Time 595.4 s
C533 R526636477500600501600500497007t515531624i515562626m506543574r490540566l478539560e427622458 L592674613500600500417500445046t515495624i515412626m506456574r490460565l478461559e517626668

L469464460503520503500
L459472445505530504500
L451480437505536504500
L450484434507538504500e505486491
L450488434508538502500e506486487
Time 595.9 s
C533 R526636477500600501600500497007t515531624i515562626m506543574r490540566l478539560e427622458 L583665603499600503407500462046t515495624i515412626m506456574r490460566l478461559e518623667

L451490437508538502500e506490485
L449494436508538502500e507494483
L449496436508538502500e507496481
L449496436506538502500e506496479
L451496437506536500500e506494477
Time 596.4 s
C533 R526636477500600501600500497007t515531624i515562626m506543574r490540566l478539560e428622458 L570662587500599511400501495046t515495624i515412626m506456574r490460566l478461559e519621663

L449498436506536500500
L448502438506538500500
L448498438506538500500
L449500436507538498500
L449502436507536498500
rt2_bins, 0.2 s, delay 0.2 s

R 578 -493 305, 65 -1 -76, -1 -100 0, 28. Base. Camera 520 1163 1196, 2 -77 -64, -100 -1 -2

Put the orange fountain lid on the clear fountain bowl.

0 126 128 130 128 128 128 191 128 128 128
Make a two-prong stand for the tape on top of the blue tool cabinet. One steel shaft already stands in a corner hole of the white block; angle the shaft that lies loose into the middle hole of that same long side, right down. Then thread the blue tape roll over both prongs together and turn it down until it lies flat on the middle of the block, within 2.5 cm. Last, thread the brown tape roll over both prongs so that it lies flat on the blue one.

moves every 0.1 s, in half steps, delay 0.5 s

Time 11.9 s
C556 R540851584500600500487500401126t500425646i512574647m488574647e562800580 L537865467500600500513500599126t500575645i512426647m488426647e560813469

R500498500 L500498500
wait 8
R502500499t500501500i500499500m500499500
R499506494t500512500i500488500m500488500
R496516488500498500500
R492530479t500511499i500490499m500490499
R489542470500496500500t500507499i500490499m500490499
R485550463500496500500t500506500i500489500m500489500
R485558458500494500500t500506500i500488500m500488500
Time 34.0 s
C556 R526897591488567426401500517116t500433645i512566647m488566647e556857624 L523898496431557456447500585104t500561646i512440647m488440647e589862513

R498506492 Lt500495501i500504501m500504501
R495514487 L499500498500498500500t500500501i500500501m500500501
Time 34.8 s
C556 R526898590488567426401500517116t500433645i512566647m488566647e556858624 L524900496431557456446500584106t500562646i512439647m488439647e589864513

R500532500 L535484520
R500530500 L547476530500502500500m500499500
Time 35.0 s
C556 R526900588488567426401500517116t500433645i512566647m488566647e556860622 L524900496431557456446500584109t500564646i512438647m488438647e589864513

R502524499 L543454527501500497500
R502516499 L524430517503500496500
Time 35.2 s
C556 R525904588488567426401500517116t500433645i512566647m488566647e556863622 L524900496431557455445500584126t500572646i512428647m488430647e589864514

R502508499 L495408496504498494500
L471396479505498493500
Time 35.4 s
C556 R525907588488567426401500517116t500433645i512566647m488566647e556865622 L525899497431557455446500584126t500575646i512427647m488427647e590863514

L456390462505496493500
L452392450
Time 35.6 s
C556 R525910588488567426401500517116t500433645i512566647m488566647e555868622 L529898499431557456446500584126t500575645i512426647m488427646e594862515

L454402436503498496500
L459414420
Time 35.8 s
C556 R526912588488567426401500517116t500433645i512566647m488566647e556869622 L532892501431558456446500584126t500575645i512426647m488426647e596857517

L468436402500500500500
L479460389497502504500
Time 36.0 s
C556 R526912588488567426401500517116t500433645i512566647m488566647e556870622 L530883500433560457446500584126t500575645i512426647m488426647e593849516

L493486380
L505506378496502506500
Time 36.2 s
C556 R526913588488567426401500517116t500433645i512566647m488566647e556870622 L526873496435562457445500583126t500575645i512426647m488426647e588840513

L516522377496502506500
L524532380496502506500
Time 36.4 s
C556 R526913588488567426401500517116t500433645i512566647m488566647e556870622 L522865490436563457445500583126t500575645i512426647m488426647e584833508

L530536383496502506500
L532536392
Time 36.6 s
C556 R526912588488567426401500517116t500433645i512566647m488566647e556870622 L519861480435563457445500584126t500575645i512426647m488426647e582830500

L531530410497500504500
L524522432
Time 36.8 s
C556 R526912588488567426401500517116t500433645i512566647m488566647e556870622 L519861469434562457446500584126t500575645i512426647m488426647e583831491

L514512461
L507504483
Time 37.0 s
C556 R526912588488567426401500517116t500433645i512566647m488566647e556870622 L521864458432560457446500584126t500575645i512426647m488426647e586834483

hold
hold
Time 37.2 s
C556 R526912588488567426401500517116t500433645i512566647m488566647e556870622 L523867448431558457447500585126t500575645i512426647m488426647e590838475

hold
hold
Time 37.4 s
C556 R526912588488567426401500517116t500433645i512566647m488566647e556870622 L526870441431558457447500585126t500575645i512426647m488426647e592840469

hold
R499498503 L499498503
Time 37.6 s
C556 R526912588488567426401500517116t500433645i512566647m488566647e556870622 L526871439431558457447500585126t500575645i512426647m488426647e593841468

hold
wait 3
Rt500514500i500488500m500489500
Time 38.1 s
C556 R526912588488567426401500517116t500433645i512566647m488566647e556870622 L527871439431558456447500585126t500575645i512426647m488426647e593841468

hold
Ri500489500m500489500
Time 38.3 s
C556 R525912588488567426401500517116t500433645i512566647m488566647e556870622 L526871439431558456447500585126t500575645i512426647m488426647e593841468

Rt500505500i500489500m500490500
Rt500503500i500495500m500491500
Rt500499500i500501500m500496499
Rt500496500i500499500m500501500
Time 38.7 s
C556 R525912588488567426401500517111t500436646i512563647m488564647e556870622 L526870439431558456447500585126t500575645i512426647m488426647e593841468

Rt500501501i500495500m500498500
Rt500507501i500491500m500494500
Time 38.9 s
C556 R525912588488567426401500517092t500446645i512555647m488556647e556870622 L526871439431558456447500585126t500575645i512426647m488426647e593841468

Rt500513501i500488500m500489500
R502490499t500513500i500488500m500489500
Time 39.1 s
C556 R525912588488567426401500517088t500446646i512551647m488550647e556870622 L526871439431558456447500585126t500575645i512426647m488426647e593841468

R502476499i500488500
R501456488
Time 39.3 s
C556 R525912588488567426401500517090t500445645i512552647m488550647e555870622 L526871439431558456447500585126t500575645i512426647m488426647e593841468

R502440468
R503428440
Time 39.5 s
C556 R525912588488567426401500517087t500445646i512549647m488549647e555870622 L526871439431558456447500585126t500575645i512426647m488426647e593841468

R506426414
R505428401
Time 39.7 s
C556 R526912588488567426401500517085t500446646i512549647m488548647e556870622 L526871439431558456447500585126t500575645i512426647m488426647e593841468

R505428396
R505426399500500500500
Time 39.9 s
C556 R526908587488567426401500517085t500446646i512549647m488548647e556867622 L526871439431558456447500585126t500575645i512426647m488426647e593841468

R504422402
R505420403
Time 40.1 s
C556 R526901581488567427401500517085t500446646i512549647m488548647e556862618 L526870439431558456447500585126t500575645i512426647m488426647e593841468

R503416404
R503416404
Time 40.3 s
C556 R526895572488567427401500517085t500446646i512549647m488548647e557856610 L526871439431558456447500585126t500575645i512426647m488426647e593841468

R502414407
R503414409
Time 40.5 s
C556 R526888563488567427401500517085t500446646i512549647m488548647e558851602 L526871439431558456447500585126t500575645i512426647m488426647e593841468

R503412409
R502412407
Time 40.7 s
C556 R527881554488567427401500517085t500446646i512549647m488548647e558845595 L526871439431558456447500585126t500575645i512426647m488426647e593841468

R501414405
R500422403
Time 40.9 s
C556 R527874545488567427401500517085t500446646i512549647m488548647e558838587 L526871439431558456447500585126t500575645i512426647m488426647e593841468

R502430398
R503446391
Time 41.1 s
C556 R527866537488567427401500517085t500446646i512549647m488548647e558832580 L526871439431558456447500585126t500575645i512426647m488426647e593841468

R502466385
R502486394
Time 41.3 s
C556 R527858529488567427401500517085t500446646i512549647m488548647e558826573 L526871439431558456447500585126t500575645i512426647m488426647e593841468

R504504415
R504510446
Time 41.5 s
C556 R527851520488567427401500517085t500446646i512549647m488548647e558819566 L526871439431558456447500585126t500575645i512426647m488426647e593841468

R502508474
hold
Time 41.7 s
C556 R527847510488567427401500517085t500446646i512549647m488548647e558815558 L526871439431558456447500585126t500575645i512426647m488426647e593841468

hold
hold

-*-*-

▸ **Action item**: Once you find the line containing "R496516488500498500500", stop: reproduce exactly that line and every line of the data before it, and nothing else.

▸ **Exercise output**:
Time 595.4 s
C533 R526636477500600501600500497007t515531624i515562626m506543574r490540566l478539560e427622458 L592674613500600500417500445046t515495624i515412626m506456574r490460565l478461559e517626668

L469464460503520503500
L459472445505530504500
L451480437505536504500
L450484434507538504500e505486491
L450488434508538502500e506486487
Time 595.9 s
C533 R526636477500600501600500497007t515531624i515562626m506543574r490540566l478539560e427622458 L583665603499600503407500462046t515495624i515412626m506456574r490460566l478461559e518623667

L451490437508538502500e506490485
L449494436508538502500e507494483
L449496436508538502500e507496481
L449496436506538502500e506496479
L451496437506536500500e506494477
Time 596.4 s
C533 R526636477500600501600500497007t515531624i515562626m506543574r490540566l478539560e428622458 L570662587500599511400501495046t515495624i515412626m506456574r490460566l478461559e519621663

L449498436506536500500
L448502438506538500500
L448498438506538500500
L449500436507538498500
L449502436507536498500
rt2_bins, 0.2 s, delay 0.2 s

R 578 -493 305, 65 -1 -76, -1 -100 0, 28. Base. Camera 520 1163 1196, 2 -77 -64, -100 -1 -2

Put the orange fountain lid on the clear fountain bowl.

0 126 128 130 128 128 128 191 128 128 128
Make a two-prong stand for the tape on top of the blue tool cabinet. One steel shaft already stands in a corner hole of the white block; angle the shaft that lies loose into the middle hole of that same long side, right down. Then thread the blue tape roll over both prongs together and turn it down until it lies flat on the middle of the block, within 2.5 cm. Last, thread the brown tape roll over both prongs so that it lies flat on the blue one.

moves every 0.1 s, in half steps, delay 0.5 s

Time 11.9 s
C556 R540851584500600500487500401126t500425646i512574647m488574647e562800580 L537865467500600500513500599126t500575645i512426647m488426647e560813469

R500498500 L500498500
wait 8
R502500499t500501500i500499500m500499500
R499506494t500512500i500488500m500488500
R496516488500498500500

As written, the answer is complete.